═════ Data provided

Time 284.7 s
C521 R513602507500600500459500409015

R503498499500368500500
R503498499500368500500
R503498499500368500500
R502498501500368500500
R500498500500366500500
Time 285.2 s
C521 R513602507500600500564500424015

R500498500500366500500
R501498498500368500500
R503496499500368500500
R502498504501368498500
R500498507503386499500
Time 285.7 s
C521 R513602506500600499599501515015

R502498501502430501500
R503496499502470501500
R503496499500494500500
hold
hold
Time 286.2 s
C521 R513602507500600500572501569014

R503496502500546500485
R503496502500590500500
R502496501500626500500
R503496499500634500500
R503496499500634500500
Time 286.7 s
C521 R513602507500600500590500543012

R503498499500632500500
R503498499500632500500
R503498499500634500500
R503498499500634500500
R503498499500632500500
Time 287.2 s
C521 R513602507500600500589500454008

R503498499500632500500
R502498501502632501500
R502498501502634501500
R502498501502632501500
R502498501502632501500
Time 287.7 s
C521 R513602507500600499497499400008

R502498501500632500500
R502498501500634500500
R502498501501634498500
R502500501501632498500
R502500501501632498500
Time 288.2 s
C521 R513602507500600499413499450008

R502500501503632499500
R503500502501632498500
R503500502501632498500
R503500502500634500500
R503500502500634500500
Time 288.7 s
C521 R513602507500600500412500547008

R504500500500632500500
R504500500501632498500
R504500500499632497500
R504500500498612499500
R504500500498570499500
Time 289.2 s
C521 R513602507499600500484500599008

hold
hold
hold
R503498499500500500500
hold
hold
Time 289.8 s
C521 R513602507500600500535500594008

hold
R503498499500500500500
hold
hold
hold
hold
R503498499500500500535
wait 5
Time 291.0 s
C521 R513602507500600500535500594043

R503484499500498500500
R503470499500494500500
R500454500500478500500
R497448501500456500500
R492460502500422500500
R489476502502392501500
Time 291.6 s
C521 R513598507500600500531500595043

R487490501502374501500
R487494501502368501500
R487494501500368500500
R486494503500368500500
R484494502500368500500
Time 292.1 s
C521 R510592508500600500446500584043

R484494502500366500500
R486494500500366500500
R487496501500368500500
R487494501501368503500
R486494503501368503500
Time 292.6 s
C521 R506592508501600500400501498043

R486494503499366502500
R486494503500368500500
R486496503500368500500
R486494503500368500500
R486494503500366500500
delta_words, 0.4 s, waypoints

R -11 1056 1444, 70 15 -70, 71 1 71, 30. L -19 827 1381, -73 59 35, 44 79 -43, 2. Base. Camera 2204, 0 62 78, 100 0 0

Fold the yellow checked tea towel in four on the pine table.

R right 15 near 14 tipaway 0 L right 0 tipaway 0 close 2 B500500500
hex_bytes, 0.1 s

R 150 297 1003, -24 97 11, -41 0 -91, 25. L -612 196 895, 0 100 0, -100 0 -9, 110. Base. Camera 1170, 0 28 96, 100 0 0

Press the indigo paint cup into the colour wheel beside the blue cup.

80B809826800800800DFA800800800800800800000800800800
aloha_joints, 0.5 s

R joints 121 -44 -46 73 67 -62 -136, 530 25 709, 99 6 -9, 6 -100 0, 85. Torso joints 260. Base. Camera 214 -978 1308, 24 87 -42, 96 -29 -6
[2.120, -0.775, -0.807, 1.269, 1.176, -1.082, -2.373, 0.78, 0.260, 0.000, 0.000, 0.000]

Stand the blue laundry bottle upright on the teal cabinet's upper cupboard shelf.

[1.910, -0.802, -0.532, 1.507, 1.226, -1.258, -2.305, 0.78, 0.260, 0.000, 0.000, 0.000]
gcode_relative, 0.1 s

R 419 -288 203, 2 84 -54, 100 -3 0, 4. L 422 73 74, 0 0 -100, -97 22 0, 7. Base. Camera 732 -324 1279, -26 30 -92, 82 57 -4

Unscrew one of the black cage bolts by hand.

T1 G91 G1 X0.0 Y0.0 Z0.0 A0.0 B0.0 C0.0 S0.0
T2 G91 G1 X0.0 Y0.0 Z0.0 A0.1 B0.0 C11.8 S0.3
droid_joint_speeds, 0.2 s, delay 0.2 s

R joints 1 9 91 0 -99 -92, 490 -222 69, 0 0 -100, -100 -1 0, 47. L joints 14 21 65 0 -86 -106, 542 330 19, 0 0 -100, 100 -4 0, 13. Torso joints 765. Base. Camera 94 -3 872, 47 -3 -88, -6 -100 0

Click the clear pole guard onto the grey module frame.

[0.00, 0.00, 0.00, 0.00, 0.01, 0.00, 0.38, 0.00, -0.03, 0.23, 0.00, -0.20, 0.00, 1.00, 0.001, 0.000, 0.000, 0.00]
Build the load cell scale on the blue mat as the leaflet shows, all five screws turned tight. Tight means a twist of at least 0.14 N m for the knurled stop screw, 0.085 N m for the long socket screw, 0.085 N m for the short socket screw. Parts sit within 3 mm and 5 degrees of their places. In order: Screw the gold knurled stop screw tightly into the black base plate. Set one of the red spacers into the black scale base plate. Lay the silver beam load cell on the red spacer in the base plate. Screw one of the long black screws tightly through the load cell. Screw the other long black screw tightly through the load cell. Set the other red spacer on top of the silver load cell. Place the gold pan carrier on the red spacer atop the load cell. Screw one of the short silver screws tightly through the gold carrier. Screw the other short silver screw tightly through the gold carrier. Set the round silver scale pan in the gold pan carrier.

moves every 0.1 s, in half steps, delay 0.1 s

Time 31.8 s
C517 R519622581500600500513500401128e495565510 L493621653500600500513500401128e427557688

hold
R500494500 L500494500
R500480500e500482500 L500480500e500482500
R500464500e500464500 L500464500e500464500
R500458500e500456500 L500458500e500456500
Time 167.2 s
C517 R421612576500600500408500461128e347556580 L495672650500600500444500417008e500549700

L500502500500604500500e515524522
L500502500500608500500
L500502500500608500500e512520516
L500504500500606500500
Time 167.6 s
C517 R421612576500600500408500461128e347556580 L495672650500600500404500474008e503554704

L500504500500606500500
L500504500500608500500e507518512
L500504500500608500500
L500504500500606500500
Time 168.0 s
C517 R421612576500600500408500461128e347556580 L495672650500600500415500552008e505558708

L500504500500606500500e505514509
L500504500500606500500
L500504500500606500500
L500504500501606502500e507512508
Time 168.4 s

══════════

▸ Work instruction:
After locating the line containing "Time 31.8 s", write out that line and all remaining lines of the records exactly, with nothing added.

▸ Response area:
Time 31.8 s
C517 R519622581500600500513500401128e495565510 L493621653500600500513500401128e427557688

hold
R500494500 L500494500
R500480500e500482500 L500480500e500482500
R500464500e500464500 L500464500e500464500
R500458500e500456500 L500458500e500456500
Time 167.2 s
C517 R421612576500600500408500461128e347556580 L495672650500600500444500417008e500549700

L500502500500604500500e515524522
L500502500500608500500
L500502500500608500500e512520516
L500504500500606500500
Time 167.6 s
C517 R421612576500600500408500461128e347556580 L495672650500600500404500474008e503554704

L500504500500606500500
L500504500500608500500e507518512
L500504500500608500500
L500504500500606500500
Time 168.0 s
C517 R421612576500600500408500461128e347556580 L495672650500600500415500552008e505558708

L500504500500606500500e505514509
L500504500500606500500
L500504500500606500500
L500504500501606502500e507512508
Time 168.4 s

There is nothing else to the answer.